Performance – Combination (N Select K) Parallelization and Efficiency

Recently I have been using word combinations to make “phrases” in different languages, and I have noticed some things I can do with more professional input.

Define some constants for this,

The average depth (n) is 6-7

The length of the input set is about 160 unique words.

> Memory-Generating n permutations of 160 words takes up a lot of space. I can abuse the database by writing it to disk, but then I need to keep waiting for IO to get performance. Another trick is to dynamically generate like a generator object Combination
>Time-If I am not wrong, then choose k to get something big and fast like this formula factorial(n)/(factorial(depth)*(factorial(n-depth))) which means that the input set is very It will get bigger soon.

My question is this.

Considering that I have a function f(x), it takes a combination and applies a costly calculation, For example:

func f(x) {
if query_mysql("text search query").value> 15 {
return true
}
return false
}

How to handle and execute this function effectively in a large number of combinations?

For bonus issues, can a combination be generated at the same time?

Update: I already know how to generate them as usual, more is to make them efficient.
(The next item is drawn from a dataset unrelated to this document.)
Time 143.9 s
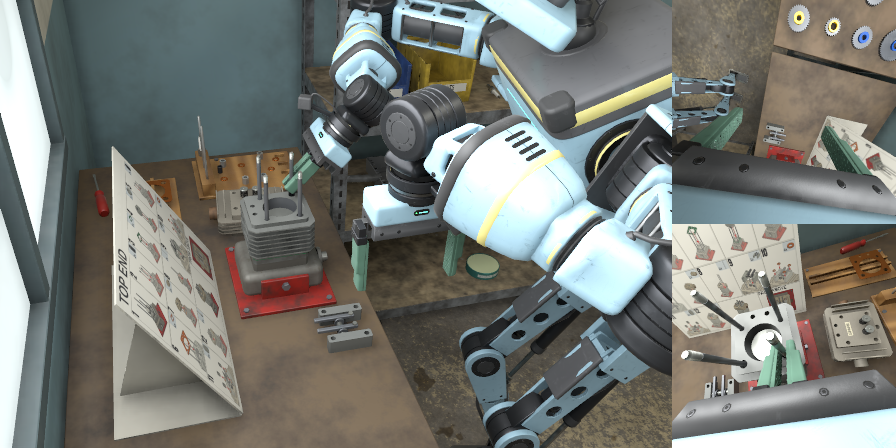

One way is to first calculate how much parallelism you can get based on the number of threads you get. Let the number of threads be T, and split the work as follows:

> Sort the elements according to some total ordering.
>Find the smallest number d such that the choice (n,d)>=T.
>Find all combinations of’depth’ (exactly) d (usually much lower than Depth d, and can be calculated on one core).
>Now, spread the work to your T cores, each core gets a set of’prefixes’ (each prefix c is a combination of size d), and For each case, find all suffixes whose “smallest” element is “larger” according to the total ordering ratio max(c).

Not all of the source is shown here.